— Нет, — Торковский отрывает голову от бумаг. Смотрит на меня. — Что случилось? На тебе лица нет, — хмурится.
— Цензурных слов не хватит, чтобы всё описать! — подхожу к бару, в горле пересохло. Внутри меня аж колотит, настолько сильное потрясение. — Налью? — показываю на пузатую бутылку.
— Наливай, — ухмыляется друг. — И на мою долю не забудь плеснуть, — отшвыривает в сторону телефон. Марат тоже не в форме.
— Личное? — уточняю кивая на аппарат.
— Теперь уже нет, — произносит с горечью в голосе. — Я свободен! — ухмыляется не скрывая боли, которая разъедает его сердце. — Впервые в жизни влюбился и впервые в жизни остался ни с чем! — откидывается на спинку кресла.
— Поделишься? — наливаю янтарную жидкость по стаканам.
— Сейчас я не в том состоянии, чтобы об этом говорить, — залпом выпивает первую порцию. Ставит пустой стакан на стол. — Обновишь?
— Не сомневайся, — ухмыляюсь. Я прекрасно понимаю переживания друга. И как бы мне ни хотелось помочь, так же понимаю, что этого сделать сейчас не смогу. Торковский не станет изливать душу и открывать сердце, он сделан из другого теста. Такие люди всегда всё держат в себе.
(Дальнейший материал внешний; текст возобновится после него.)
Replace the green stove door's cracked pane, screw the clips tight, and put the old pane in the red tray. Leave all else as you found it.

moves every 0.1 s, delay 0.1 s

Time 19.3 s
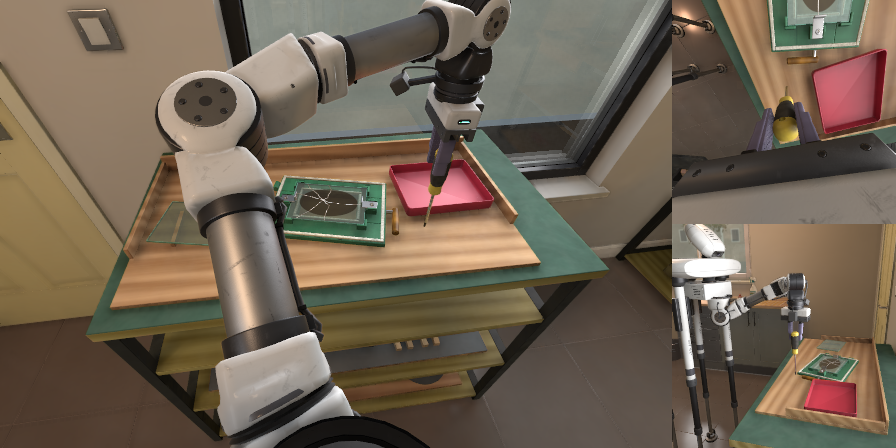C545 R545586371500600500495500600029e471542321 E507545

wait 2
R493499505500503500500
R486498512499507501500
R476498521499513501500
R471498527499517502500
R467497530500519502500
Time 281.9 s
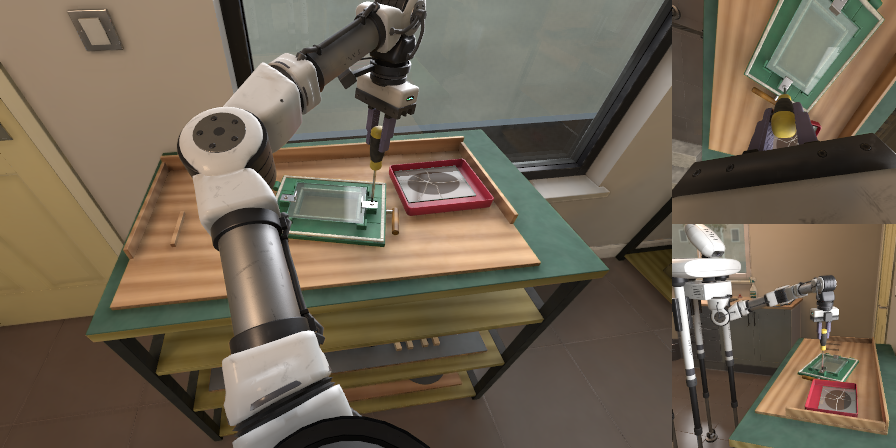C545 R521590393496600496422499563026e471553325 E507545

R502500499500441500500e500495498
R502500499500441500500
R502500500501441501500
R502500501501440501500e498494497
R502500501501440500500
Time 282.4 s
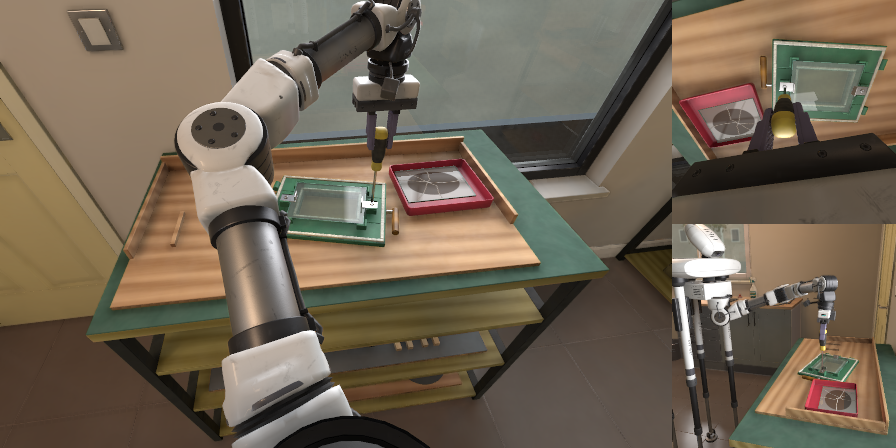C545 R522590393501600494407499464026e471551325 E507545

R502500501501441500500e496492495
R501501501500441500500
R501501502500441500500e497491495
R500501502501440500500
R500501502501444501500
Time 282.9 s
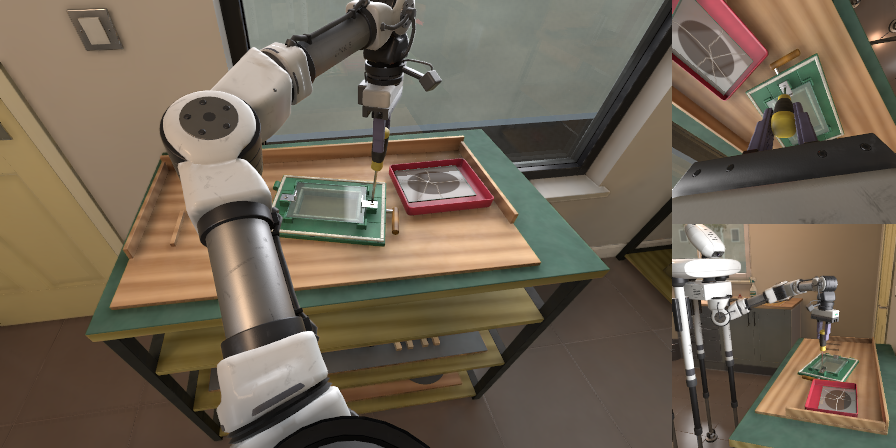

Всё, что я могу сделать для него, просто побыть рядом. Выдернуть из разъедающих душу и сердце мыслей, помочь переключиться на другой лад.
Женщины создания с другой планеты. Они слабые. Но они единственные, кто способны причинять нам душевную боль.
Любовь, зараза, слишком сложное чувство. Она не поддаётся ни анализу, ни планированию, ни контролю. Щелкнуло, влюбился и всё тут. Дальше либо ты счастлив всю оставшуюся жизнь, либо страдаешь. Иного варианта нет.
Перед ней мы все равны. Вне зависимости от благосостояния и власти. Хотя, при наличии этих двух составляющих, отказ легче пережить. Можно с головой уйти в работу.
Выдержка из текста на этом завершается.